- New Zealand women / England women
- Dates: 23 February – 7 March 2021
- Captains: Sophie Devine / Heather Knight

One Day International series
- Results: England women won the 3-match series 2–1
- Most runs: Amy Satterthwaite (135) / Tammy Beaumont (231)
- Most wickets: Amelia Kerr (4) / Nat Sciver (5)

Twenty20 International series
- Results: England women won the 3-match series 3–0
- Most runs: Amy Satterthwaite (76) / Tammy Beaumont (102)
- Most wickets: Leigh Kasperek (4) / Four bowlers took five wickets each
- Player of the series: Tammy Beaumont (Eng)

= England women's cricket team in New Zealand in 2020–21 =

International cricket tour

The England women's cricket team played against the New Zealand women's cricket team in February and March 2021. The six-match series was played during the time that was originally scheduled to be used to host the 2021 Women's Cricket World Cup, after that tournament was postponed by one year due to the COVID-19 pandemic. The fixtures for the tour were confirmed in January 2021, with three Women's Twenty20 International (WT20I) and three Women's One Day International (WODI) were played. The WT20I matches took place on the same day as the New Zealand men's fixtures at the same venues.
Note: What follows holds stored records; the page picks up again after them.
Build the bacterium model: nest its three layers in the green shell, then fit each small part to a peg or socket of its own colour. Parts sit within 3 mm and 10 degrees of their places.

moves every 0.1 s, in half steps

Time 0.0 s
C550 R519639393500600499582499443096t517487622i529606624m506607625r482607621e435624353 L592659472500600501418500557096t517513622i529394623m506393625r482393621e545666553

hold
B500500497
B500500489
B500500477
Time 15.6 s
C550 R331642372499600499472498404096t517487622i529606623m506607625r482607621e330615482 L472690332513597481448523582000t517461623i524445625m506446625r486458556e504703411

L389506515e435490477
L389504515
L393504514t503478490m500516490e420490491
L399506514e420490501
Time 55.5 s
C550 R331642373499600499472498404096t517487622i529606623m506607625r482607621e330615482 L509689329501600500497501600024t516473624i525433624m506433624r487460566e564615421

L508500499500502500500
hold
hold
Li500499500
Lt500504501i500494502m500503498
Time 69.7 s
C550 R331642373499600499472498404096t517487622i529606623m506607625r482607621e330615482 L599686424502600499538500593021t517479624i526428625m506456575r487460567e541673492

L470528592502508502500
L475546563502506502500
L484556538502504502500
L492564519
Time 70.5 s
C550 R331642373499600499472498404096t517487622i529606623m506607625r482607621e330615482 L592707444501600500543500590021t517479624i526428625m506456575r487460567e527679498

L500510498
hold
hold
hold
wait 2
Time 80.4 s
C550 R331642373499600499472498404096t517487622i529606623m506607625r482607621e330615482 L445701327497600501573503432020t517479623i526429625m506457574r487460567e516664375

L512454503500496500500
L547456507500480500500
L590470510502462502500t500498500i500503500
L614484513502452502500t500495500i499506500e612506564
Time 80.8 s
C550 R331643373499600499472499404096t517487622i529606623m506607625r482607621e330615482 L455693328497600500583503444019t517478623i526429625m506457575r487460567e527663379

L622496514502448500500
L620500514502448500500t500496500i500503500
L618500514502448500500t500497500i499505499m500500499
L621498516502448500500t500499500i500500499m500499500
On 27 February 2021, the second WT20I match was moved from Eden Park in Auckland to the Wellington Regional Stadium after Auckland went into lockdown due to the COVID-19 pandemic. The remaining matches were scheduled to be played behind closed doors. However, crowds were allowed to attend the last WT20I after restrictions were relaxed.

On 1 March 2021, the final WT20I was also moved from the Bay Oval in Tauranga to the Wellington Regional Stadium, after logistical complications arose from the movement of the men's T20I matches.

England won the first two WODI matches to take an unassailable lead in the series. New Zealand won the third WODI by seven wickets, ending a losing streak of eleven matches, with England winning the series 2–1. England also won the first two WT20I matches, winning the series with a game to spare. Nat Sciver captained England for the first time in international cricket for the third WT20I match, after Heather Knight was ruled out of the fixture due to an injury. England went on to win the match by 32 runs to take the series 3–0.

==Squads==

| WODIs |  | WT20Is |  |
|---|---|---|---|
| New Zealand | England | New Zealand | England |
| Sophie Devine (c); Amy Satterthwaite (vc); Natalie Dodd; Maddy Green; Brooke Halliday; Hayley Jensen; Fran Jonas; Amelia Kerr; Jess Kerr; Frances Mackay; Katey Martin (wk); Hannah Rowe; Gabby Sullivan; Lea Tahuhu; | Heather Knight (c); Nat Sciver (vc); Tammy Beaumont; Katherine Brunt; Kate Cross; Freya Davies; Sophia Dunkley; Sophie Ecclestone; Georgia Elwiss; Tash Farrant; Sarah Glenn; Amy Jones (wk); Mady Villiers; Fran Wilson; Lauren Winfield-Hill; Danni Wyatt; | Sophie Devine (c); Amy Satterthwaite (vc); Kate Ebrahim; Maddy Green; Brooke Halliday; Hayley Jensen; Leigh Kasperek; Amelia Kerr; Jess Kerr; Rosemary Mair; Katey Martin (wk); Thamsyn Newton; Hannah Rowe; Gabby Sullivan; Lea Tahuhu; | Heather Knight (c); Nat Sciver (vc); Tammy Beaumont; Katherine Brunt; Kate Cross; Freya Davies; Sophia Dunkley; Sophie Ecclestone; Georgia Elwiss; Tash Farrant; Sarah Glenn; Amy Jones (wk); Mady Villiers; Fran Wilson; Lauren Winfield-Hill; Danni Wyatt; |

Issy Wong also travelled with the England squad, but was not part of the playing squad. New Zealand's Lea Tahuhu was ruled out for the last two WODIs due to a hamstring injury, with Gabby Sullivan named as replacement. Lea Tahuhu was also ruled out of the WT20I matches, with Brooke Halliday named as her replacement. Gabby Sullivan was added to New Zealand's WT20I squad as injury cover for Hannah Rowe. Nat Sciver captained England for the third WT20I after Heather Knight was ruled out with a hamstring injury.